Fourth, how the DPP can justify proceeding, when their mission statement is clear that no case will be prosecuted unless there is a reasonable chance of conviction.

But at first glance there seems no avenue for fighting the whole case, so I would have to begin by fighting the DCSI’s decision. This fight would mean questioning why the screening unit looks upon nolle prosequi so negatively. But here I must say that my researches have uncovered something which I may have written about before, forgive me. That is, that there are three possible way in which the prosecution could be unsuccessful, not two, as I’d previously thought.  They are: a finding of not guilty (i.e. acquittal), which would entail an expensive full trial, which was never going to happen; a dismissal before arraignment, in which the DPP recognises it doesn’t have a case; and a nolle prosequi dismissal after arraignment, because the DPP has somehow convinced the magistrate that the defendant has a case to answer. It is because the case was sent to a higher court at arraignment (or did the arraignment actually take place in the higher court? I’m not sure) that I’m in the position I’m now in, without a police clearance, and in danger of never being able to teach again, even in a voluntary capacity, at least not in a community centre, where these more stringent police clearances are now mandatory.
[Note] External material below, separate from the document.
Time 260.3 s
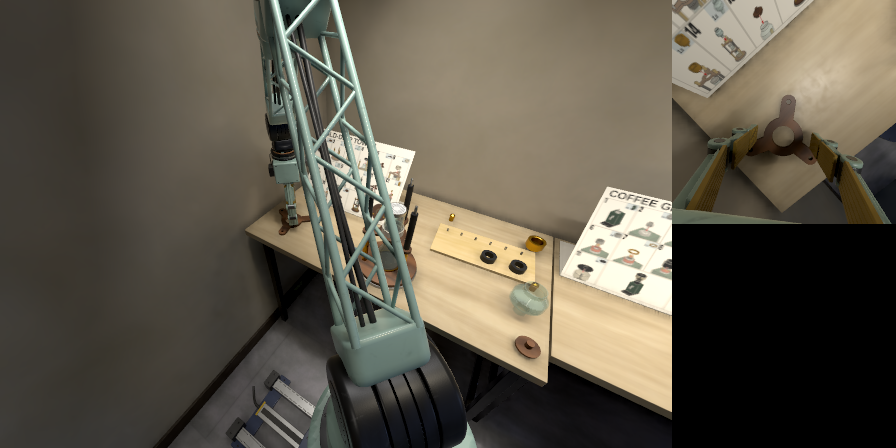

In any case, it’s time now to act, I can’t keep waiting, stuck like a rabbit in the headlights. I’ve been too passive in this case. I need to take it to the Supreme Court, if possible – regardless of the eventual decision of DCSI.

https://ussromantics.com/2017/11/11/the-battle-for-justice-part-1-some-background-to-the-case/

https://ussromantics.com/2017/11/13/the-battle-for-justice-part-2-the-problem-with-nolle-prosequi/

https://ussromantics.com/2017/11/14/the-battle-for-justice-part-3-is-there-any-way-to-clear-your-name/

https://ussromantics.com/2017/11/21/the-battle-for-justice-an-update-the-problem-with-documents/

https://ussromantics.com/2018/01/20/police-procedures-the-dpp-and-subtle-corruption/

 

Trump downfall update. The latest indictments of Russians obviously undercuts Trump’s claims about the ‘Russian hoax’ as well as the ‘tattered FBI’ and might have an affect on the Trumpets. They should have an undermining effect on the Congress Trumpets in particular – Nunes, Collins, Cotton and co. If, after this, the GOP Congress continues to deny or do nothing about Russian conspiracy to influence elections, including the coming mid-terms, isn’t this obstruction of some sort? Or some sort of passive collusion? It certainly is an outrage. Pressure should next be brought to bear on sanctions, and that would mean more pressure on Trump.